Im Film erhält die arme Rechtsanwaltsfachgehilfin am Ende die Hälfte der Millionenentschädigung – im wirklichen Leben wird es zwar nicht so viel Geld geben, dafür aber auch ein Happy End: Nach der langen Trennung durch die Haftstrafe wollen die beiden jetzt keine Zeit mehr verschwenden. Schon im Sommer sollen die Hochzeitsglocken läuten.

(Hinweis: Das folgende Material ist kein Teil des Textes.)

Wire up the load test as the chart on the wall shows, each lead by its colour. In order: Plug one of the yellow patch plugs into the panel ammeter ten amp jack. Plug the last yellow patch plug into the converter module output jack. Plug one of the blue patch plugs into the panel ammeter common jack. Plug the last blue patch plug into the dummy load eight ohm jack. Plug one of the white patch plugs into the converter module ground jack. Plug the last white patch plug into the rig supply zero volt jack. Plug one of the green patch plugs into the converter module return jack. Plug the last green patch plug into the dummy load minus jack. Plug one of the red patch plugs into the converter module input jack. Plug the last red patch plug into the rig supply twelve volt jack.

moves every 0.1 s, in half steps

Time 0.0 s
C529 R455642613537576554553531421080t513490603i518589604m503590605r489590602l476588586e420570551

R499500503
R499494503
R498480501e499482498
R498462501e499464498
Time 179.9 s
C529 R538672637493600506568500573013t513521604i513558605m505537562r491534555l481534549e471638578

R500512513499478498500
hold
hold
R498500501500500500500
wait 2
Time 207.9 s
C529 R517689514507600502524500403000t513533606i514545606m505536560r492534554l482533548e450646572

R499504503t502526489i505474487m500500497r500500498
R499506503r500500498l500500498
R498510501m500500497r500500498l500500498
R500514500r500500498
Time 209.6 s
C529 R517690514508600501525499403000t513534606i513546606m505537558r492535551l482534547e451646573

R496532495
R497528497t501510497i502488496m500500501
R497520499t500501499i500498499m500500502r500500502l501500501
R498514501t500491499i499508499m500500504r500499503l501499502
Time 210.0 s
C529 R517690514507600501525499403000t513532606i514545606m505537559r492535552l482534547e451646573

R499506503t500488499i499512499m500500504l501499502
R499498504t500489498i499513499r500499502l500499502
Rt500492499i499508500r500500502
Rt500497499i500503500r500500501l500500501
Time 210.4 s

Und auch beruflich wird sich Stefanie Tiryaki verändern. Die Laienjuristin hat nämlich nun selbst mit dem Jurastudium begonnen. „Einen Schnellkurs hatte ich ja schon, jetzt will ich die Sache vertiefen“, lacht sie. Wenn sie ihr Examen in der Tasche hat, würde sie gern Menschen beraten, die wie sie scheinbar hilflos vor einem schier übermächtigen System stehen. „Nachdem die Rhein-Zeitung über mich und meinen Fall berichtet hatte, bin ich unzählige Male angesprochen worden. Viele wollen sich gern wehren, wenn sie merken, dass was falsch gelaufen ist. Aber sie wissen oft einfach nicht wie.“
Um diesen Menschen, die wie ihr Lebensgefährte Opfer juristischer Irrtümer geworden sind, eine Plattform zu geben, hat sie bereits einen Verein gegründet (Kontakt über Facebook-Seite Pro-Häftling). Der Zulauf ist groß, 84 Mitglieder zählt die Gruppe, einige von ihnen, so Tiryaki, hätten noch Haarsträubenderes erlebt als sie. „Ich kann ihnen allen immer nur wieder Mut machen mit unserer Geschichte und mit auf den Weg geben, dass sie niemals aufgeben sollen – egal, wie aussichtslos eine Sache erscheint.“
…und ein Buch zum Fall gibt es auch
Neben dem Studium hat sie nun noch begonnen, ihre Geschichte aufzuschreiben. Das Buch wird den Titel „Die Macht der Gerechtigkeit“ tragen und soll bald erscheinen. Und wer weiß – vielleicht macht ja mal irgendwer einen Film daraus.